Wednesday, May 10, 2017

Boneless Chicken Breasts with Tomatoes and Capers

What You'll Need:

4 to 6 boneless chicken breast halves, without skin*
3 tablespoons flour
1/2 teaspoon salt
1/8 teaspoon ground black pepper
2 tablespoons extra virgin olive oil
2 tablespoons butter
4 cloves garlic, minced
1/4 cup fresh lemon juice
1 1/2 cups chicken broth
1/2 cup dry white wine, such as chardonnay
1 can (14.5 ounces) diced tomatoes
3 tablespoons capers, rinsed and drained
2 tablespoons chopped fresh parsley





How to Make It:

1.Using a meat mallet, gently pound the chicken breasts between sheets of plastic to an even thickness of about 1/2-inch.
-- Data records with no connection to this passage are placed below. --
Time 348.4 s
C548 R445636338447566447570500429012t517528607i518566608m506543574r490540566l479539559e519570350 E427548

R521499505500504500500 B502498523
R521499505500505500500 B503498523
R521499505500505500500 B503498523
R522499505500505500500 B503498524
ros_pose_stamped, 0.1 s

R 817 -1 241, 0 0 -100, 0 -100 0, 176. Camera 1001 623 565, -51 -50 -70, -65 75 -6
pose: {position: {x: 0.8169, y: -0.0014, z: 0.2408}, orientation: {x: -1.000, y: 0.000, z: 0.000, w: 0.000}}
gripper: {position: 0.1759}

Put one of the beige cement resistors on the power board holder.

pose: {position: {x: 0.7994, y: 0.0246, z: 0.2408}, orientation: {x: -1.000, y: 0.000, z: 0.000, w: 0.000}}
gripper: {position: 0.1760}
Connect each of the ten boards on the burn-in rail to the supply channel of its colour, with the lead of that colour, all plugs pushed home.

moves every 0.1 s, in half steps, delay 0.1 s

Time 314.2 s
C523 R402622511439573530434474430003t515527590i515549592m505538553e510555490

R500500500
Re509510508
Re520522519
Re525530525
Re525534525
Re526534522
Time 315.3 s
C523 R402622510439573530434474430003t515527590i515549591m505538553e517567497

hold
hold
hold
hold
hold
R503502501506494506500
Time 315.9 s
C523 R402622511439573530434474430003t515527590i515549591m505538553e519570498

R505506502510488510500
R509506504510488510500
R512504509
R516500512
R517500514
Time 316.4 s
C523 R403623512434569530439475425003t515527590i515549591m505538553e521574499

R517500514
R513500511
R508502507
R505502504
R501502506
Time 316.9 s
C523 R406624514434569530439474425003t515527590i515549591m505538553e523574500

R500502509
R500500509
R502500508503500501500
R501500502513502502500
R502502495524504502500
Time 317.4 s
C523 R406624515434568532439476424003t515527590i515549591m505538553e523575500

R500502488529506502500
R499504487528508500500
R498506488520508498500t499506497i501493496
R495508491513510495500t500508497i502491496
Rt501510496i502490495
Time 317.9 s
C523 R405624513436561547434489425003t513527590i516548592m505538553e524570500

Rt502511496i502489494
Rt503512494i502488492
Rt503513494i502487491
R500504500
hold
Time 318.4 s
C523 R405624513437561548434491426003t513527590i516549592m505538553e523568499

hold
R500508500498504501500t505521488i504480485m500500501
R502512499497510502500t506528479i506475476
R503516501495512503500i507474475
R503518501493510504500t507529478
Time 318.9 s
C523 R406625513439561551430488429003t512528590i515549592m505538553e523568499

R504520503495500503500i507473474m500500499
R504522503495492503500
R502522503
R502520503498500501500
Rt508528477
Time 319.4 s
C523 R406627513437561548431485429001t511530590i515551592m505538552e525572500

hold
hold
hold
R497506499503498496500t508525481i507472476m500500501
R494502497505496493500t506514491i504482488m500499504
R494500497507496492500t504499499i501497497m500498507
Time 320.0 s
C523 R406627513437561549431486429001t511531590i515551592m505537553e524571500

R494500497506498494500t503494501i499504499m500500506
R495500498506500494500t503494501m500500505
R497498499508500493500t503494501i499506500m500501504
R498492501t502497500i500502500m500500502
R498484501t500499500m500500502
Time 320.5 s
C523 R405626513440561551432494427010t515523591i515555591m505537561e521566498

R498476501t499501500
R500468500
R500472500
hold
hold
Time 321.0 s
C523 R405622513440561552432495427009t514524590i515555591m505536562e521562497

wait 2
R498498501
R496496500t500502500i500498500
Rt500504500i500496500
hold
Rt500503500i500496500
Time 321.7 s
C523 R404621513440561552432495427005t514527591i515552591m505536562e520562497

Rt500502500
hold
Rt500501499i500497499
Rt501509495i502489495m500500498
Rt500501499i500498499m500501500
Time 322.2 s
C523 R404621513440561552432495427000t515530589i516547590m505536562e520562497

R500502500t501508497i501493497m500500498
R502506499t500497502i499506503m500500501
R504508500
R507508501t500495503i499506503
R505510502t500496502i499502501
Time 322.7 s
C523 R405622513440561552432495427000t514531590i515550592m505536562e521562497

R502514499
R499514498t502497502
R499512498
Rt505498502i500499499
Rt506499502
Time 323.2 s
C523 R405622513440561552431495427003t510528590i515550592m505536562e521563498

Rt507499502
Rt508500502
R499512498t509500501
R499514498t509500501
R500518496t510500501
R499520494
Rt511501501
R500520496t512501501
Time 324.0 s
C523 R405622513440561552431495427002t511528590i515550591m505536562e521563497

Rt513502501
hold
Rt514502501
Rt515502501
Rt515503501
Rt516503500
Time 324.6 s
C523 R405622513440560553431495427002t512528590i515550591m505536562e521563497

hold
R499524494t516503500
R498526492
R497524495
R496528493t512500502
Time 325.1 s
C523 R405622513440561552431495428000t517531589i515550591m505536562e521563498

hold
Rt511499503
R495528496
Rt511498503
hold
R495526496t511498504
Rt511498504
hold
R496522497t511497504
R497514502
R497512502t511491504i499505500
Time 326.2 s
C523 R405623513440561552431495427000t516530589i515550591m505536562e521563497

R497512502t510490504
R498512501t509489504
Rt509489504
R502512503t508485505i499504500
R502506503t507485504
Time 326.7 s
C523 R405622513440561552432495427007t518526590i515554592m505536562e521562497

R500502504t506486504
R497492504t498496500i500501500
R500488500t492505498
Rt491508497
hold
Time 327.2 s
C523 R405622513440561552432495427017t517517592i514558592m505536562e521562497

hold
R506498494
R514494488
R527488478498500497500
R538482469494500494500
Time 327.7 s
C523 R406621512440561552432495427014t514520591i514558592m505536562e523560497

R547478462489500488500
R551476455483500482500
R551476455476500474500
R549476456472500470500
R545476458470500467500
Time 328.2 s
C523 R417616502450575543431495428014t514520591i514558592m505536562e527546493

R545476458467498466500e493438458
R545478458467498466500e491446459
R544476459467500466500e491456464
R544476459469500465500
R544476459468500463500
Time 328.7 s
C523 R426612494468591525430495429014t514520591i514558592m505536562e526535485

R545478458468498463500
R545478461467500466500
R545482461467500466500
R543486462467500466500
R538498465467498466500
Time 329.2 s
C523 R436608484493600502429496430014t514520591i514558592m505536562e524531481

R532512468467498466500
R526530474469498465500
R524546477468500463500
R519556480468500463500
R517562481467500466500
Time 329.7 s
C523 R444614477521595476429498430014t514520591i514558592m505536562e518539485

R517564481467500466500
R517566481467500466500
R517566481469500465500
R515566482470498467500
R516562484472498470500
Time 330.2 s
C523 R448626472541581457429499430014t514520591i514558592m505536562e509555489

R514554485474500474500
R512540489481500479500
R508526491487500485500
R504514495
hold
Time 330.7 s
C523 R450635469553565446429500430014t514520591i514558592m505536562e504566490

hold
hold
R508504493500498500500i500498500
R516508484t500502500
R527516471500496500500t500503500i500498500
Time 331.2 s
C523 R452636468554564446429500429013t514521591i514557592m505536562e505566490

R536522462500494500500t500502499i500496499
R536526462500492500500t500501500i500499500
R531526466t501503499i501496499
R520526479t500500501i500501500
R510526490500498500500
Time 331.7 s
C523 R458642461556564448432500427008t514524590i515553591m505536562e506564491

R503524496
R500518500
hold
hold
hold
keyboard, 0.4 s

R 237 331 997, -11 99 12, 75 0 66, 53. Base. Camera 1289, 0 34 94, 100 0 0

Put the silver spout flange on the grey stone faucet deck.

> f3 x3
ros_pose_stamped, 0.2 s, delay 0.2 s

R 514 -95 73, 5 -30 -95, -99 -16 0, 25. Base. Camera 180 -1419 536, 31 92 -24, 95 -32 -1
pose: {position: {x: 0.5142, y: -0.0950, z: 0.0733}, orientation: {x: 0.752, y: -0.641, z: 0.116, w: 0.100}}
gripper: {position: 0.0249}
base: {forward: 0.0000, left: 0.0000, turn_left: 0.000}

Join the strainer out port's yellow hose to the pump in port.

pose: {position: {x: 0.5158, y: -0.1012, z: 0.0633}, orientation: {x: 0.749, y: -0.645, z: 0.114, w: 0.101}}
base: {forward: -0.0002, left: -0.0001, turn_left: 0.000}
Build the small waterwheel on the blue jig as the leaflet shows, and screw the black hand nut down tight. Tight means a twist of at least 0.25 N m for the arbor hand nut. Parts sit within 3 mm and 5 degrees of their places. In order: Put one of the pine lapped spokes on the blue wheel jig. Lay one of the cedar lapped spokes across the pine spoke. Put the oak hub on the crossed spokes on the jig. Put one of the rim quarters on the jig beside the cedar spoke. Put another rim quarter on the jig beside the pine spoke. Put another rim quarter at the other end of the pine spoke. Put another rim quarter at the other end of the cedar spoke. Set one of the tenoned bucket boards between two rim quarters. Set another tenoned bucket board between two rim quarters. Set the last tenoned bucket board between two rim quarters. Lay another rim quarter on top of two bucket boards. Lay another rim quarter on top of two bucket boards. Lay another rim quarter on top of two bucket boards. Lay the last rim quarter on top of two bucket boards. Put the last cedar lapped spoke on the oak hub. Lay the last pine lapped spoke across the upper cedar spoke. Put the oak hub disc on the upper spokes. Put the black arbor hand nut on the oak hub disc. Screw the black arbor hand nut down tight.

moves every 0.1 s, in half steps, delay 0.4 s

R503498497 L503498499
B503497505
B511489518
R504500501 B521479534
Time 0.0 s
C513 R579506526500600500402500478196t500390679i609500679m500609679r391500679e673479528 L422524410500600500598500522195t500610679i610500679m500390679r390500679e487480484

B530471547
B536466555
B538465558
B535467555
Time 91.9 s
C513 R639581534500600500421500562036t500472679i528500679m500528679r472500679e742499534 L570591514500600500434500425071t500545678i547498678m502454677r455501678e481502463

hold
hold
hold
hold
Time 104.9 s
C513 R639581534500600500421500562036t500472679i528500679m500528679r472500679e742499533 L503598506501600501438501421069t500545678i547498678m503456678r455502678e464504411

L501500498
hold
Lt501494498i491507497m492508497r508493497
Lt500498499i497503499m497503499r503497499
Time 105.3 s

2.Combine flour with salt and pepper; dredge the chicken in the flour mixture.

3.Heat oil and butter in a large skillet or sauté pan over medium-high heat until hot; add chicken and cook for about 5 minutes, until browned. Turn and cook for about 3 to 4 minutes longer, or until browned.

4.Remove chicken to a platter for the time being.

5.To the skillet, add the minced garlic, wine, and lemon juice. Simmer for 2 to 3 minutes, or until the liquid is almost evaporated. Add the tomatoes and chicken broth; simmer for 4 minutes, or until reduced by about a quarter. Add capers and cook for 2 minutes longer. Stir in 1 tablespoon of butter and return the chicken to the skillet. Continue simmering for about 5 minutes longer, or until chicken is fully cooked.

6.Cooking time may vary, depending on the thickness of the chicken.

NOTE:
Serve this easy, great-tasting chicken with hot cooked pasta or rice for a delicious and easy meal.